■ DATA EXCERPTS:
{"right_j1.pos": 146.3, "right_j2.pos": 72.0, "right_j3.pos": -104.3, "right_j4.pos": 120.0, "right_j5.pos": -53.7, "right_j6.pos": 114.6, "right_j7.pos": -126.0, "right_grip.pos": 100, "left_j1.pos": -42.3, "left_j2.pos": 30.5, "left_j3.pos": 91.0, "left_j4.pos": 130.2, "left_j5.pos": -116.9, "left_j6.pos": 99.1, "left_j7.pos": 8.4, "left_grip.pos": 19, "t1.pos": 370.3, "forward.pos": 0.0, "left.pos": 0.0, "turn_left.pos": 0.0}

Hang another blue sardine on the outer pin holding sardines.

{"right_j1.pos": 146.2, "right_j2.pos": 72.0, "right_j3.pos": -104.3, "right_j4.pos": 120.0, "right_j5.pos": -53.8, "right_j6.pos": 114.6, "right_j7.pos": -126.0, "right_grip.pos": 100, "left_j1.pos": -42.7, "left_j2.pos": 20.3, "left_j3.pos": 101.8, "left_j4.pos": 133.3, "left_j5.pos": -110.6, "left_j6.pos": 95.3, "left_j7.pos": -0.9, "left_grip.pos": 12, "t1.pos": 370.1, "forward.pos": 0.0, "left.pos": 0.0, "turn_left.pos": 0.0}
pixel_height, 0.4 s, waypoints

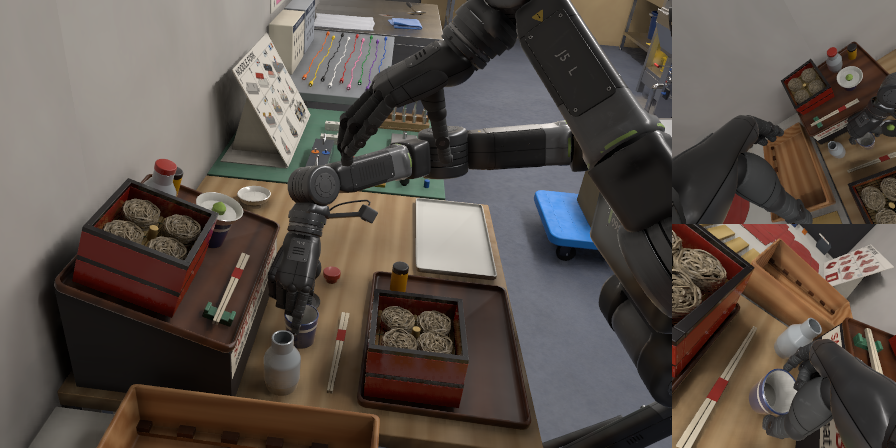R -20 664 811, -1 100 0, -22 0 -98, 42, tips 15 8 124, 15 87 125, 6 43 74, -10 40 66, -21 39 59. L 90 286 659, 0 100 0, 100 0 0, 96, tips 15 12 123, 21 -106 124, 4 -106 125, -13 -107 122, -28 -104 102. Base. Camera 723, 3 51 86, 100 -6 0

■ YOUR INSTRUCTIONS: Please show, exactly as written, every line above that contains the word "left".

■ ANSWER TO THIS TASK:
{"right_j1.pos": 146.3, "right_j2.pos": 72.0, "right_j3.pos": -104.3, "right_j4.pos": 120.0, "right_j5.pos": -53.7, "right_j6.pos": 114.6, "right_j7.pos": -126.0, "right_grip.pos": 100, "left_j1.pos": -42.3, "left_j2.pos": 30.5, "left_j3.pos": 91.0, "left_j4.pos": 130.2, "left_j5.pos": -116.9, "left_j6.pos": 99.1, "left_j7.pos": 8.4, "left_grip.pos": 19, "t1.pos": 370.3, "forward.pos": 0.0, "left.pos": 0.0, "turn_left.pos": 0.0}
{"right_j1.pos": 146.2, "right_j2.pos": 72.0, "right_j3.pos": -104.3, "right_j4.pos": 120.0, "right_j5.pos": -53.8, "right_j6.pos": 114.6, "right_j7.pos": -126.0, "right_grip.pos": 100, "left_j1.pos": -42.7, "left_j2.pos": 20.3, "left_j3.pos": 101.8, "left_j4.pos": 133.3, "left_j5.pos": -110.6, "left_j6.pos": 95.3, "left_j7.pos": -0.9, "left_grip.pos": 12, "t1.pos": 370.1, "forward.pos": 0.0, "left.pos": 0.0, "turn_left.pos": 0.0}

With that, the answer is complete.